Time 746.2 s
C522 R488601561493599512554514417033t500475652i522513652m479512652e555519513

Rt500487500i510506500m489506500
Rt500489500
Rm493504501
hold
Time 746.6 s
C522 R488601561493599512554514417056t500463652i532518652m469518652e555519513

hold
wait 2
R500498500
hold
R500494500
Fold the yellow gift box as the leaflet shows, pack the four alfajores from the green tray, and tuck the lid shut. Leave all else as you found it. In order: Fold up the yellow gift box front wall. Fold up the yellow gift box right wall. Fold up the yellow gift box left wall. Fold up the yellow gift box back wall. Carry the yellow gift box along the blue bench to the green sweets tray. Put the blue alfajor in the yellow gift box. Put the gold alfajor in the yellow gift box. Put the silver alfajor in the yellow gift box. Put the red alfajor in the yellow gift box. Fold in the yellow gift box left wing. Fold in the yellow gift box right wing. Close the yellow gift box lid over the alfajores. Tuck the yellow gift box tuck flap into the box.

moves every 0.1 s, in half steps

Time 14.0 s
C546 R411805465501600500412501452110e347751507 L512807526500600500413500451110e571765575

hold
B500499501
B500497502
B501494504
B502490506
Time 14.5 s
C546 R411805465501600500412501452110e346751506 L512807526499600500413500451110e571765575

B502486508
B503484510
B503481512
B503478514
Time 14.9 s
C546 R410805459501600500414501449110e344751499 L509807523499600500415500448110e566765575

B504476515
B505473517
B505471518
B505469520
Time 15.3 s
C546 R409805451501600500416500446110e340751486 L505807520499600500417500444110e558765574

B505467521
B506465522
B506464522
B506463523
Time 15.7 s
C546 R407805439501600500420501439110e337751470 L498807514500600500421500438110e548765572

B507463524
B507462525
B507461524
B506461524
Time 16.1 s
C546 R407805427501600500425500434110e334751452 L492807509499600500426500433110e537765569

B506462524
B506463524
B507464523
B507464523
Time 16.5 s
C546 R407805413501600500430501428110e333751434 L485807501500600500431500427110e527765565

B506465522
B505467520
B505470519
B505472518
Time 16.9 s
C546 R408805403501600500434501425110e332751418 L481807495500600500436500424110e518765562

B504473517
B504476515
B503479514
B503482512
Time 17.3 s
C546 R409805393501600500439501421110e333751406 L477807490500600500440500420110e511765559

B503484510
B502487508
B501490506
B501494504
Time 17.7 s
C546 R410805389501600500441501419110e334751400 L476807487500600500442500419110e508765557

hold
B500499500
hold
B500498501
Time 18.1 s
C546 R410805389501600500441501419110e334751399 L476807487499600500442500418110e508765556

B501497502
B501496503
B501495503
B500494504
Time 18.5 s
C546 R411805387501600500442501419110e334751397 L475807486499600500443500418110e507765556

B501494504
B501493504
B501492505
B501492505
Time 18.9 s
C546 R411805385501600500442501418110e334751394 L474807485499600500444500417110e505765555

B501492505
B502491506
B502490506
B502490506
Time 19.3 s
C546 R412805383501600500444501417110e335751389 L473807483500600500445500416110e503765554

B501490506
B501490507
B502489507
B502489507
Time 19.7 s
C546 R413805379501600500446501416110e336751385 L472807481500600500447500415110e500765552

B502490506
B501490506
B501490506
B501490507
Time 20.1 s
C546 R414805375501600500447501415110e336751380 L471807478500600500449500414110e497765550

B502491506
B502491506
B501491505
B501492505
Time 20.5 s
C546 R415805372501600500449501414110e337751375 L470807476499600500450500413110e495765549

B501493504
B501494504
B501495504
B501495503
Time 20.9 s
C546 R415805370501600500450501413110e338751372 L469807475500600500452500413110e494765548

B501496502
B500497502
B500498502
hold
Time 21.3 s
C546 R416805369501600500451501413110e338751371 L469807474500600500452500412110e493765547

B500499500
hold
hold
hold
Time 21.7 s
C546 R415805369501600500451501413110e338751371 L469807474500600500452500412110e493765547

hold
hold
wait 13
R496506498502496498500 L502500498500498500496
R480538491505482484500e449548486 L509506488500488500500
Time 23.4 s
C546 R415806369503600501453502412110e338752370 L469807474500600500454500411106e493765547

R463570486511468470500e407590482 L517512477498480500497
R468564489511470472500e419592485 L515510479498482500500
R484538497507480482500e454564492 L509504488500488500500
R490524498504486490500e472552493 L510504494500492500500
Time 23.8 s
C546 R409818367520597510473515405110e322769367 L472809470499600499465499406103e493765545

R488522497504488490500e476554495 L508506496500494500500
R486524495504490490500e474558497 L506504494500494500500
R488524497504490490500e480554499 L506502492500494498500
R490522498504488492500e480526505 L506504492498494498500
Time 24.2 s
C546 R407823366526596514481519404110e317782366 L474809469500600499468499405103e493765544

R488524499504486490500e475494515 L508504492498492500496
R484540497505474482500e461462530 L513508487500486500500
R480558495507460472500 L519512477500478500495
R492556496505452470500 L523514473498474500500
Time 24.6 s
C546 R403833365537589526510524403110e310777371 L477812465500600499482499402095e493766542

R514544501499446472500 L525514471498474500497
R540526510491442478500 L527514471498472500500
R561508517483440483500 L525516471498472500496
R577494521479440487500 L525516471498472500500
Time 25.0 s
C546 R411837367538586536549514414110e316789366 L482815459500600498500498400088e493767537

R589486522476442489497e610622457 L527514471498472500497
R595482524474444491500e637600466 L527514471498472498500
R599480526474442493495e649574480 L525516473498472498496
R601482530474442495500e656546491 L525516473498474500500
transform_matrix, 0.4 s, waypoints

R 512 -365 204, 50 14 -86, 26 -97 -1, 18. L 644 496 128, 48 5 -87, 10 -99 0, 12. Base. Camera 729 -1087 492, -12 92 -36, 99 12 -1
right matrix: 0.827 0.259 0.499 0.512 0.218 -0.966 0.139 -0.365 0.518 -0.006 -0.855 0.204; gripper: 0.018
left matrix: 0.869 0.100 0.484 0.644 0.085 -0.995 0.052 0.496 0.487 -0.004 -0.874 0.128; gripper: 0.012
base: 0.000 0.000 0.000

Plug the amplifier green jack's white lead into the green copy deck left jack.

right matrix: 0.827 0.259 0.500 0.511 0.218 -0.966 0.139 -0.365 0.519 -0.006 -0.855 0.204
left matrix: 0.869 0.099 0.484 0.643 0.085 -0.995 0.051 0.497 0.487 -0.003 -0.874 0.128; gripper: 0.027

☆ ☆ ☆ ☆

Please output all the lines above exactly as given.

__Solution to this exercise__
Time 746.2 s
C522 R488601561493599512554514417033t500475652i522513652m479512652e555519513

Rt500487500i510506500m489506500
Rt500489500
Rm493504501
hold
Time 746.6 s
C522 R488601561493599512554514417056t500463652i532518652m469518652e555519513

hold
wait 2
R500498500
hold
R500494500
Fold the yellow gift box as the leaflet shows, pack the four alfajores from the green tray, and tuck the lid shut. Leave all else as you found it. In order: Fold up the yellow gift box front wall. Fold up the yellow gift box right wall. Fold up the yellow gift box left wall. Fold up the yellow gift box back wall. Carry the yellow gift box along the blue bench to the green sweets tray. Put the blue alfajor in the yellow gift box. Put the gold alfajor in the yellow gift box. Put the silver alfajor in the yellow gift box. Put the red alfajor in the yellow gift box. Fold in the yellow gift box left wing. Fold in the yellow gift box right wing. Close the yellow gift box lid over the alfajores. Tuck the yellow gift box tuck flap into the box.

moves every 0.1 s, in half steps

Time 14.0 s
C546 R411805465501600500412501452110e347751507 L512807526500600500413500451110e571765575

hold
B500499501
B500497502
B501494504
B502490506
Time 14.5 s
C546 R411805465501600500412501452110e346751506 L512807526499600500413500451110e571765575

B502486508
B503484510
B503481512
B503478514
Time 14.9 s
C546 R410805459501600500414501449110e344751499 L509807523499600500415500448110e566765575

B504476515
B505473517
B505471518
B505469520
Time 15.3 s
C546 R409805451501600500416500446110e340751486 L505807520499600500417500444110e558765574

B505467521
B506465522
B506464522
B506463523
Time 15.7 s
C546 R407805439501600500420501439110e337751470 L498807514500600500421500438110e548765572

B507463524
B507462525
B507461524
B506461524
Time 16.1 s
C546 R407805427501600500425500434110e334751452 L492807509499600500426500433110e537765569

B506462524
B506463524
B507464523
B507464523
Time 16.5 s
C546 R407805413501600500430501428110e333751434 L485807501500600500431500427110e527765565

B506465522
B505467520
B505470519
B505472518
Time 16.9 s
C546 R408805403501600500434501425110e332751418 L481807495500600500436500424110e518765562

B504473517
B504476515
B503479514
B503482512
Time 17.3 s
C546 R409805393501600500439501421110e333751406 L477807490500600500440500420110e511765559

B503484510
B502487508
B501490506
B501494504
Time 17.7 s
C546 R410805389501600500441501419110e334751400 L476807487500600500442500419110e508765557

hold
B500499500
hold
B500498501
Time 18.1 s
C546 R410805389501600500441501419110e334751399 L476807487499600500442500418110e508765556

B501497502
B501496503
B501495503
B500494504
Time 18.5 s
C546 R411805387501600500442501419110e334751397 L475807486499600500443500418110e507765556

B501494504
B501493504
B501492505
B501492505
Time 18.9 s
C546 R411805385501600500442501418110e334751394 L474807485499600500444500417110e505765555

B501492505
B502491506
B502490506
B502490506
Time 19.3 s
C546 R412805383501600500444501417110e335751389 L473807483500600500445500416110e503765554

B501490506
B501490507
B502489507
B502489507
Time 19.7 s
C546 R413805379501600500446501416110e336751385 L472807481500600500447500415110e500765552

B502490506
B501490506
B501490506
B501490507
Time 20.1 s
C546 R414805375501600500447501415110e336751380 L471807478500600500449500414110e497765550

B502491506
B502491506
B501491505
B501492505
Time 20.5 s
C546 R415805372501600500449501414110e337751375 L470807476499600500450500413110e495765549

B501493504
B501494504
B501495504
B501495503
Time 20.9 s
C546 R415805370501600500450501413110e338751372 L469807475500600500452500413110e494765548

B501496502
B500497502
B500498502
hold
Time 21.3 s
C546 R416805369501600500451501413110e338751371 L469807474500600500452500412110e493765547

B500499500
hold
hold
hold
Time 21.7 s
C546 R415805369501600500451501413110e338751371 L469807474500600500452500412110e493765547

hold
hold
wait 13
R496506498502496498500 L502500498500498500496
R480538491505482484500e449548486 L509506488500488500500
Time 23.4 s
C546 R415806369503600501453502412110e338752370 L469807474500600500454500411106e493765547

R463570486511468470500e407590482 L517512477498480500497
R468564489511470472500e419592485 L515510479498482500500
R484538497507480482500e454564492 L509504488500488500500
R490524498504486490500e472552493 L510504494500492500500
Time 23.8 s
C546 R409818367520597510473515405110e322769367 L472809470499600499465499406103e493765545

R488522497504488490500e476554495 L508506496500494500500
R486524495504490490500e474558497 L506504494500494500500
R488524497504490490500e480554499 L506502492500494498500
R490522498504488492500e480526505 L506504492498494498500
Time 24.2 s
C546 R407823366526596514481519404110e317782366 L474809469500600499468499405103e493765544

R488524499504486490500e475494515 L508504492498492500496
R484540497505474482500e461462530 L513508487500486500500
R480558495507460472500 L519512477500478500495
R492556496505452470500 L523514473498474500500
Time 24.6 s
C546 R403833365537589526510524403110e310777371 L477812465500600499482499402095e493766542

R514544501499446472500 L525514471498474500497
R540526510491442478500 L527514471498472500500
R561508517483440483500 L525516471498472500496
R577494521479440487500 L525516471498472500500
Time 25.0 s
C546 R411837367538586536549514414110e316789366 L482815459500600498500498400088e493767537

R589486522476442489497e610622457 L527514471498472500497
R595482524474444491500e637600466 L527514471498472498500
R599480526474442493495e649574480 L525516473498472498496
R601482530474442495500e656546491 L525516473498474500500
transform_matrix, 0.4 s, waypoints

R 512 -365 204, 50 14 -86, 26 -97 -1, 18. L 644 496 128, 48 5 -87, 10 -99 0, 12. Base. Camera 729 -1087 492, -12 92 -36, 99 12 -1
right matrix: 0.827 0.259 0.499 0.512 0.218 -0.966 0.139 -0.365 0.518 -0.006 -0.855 0.204; gripper: 0.018
left matrix: 0.869 0.100 0.484 0.644 0.085 -0.995 0.052 0.496 0.487 -0.004 -0.874 0.128; gripper: 0.012
base: 0.000 0.000 0.000

Plug the amplifier green jack's white lead into the green copy deck left jack.

right matrix: 0.827 0.259 0.500 0.511 0.218 -0.966 0.139 -0.365 0.519 -0.006 -0.855 0.204
left matrix: 0.869 0.099 0.484 0.643 0.085 -0.995 0.051 0.497 0.487 -0.003 -0.874 0.128; gripper: 0.027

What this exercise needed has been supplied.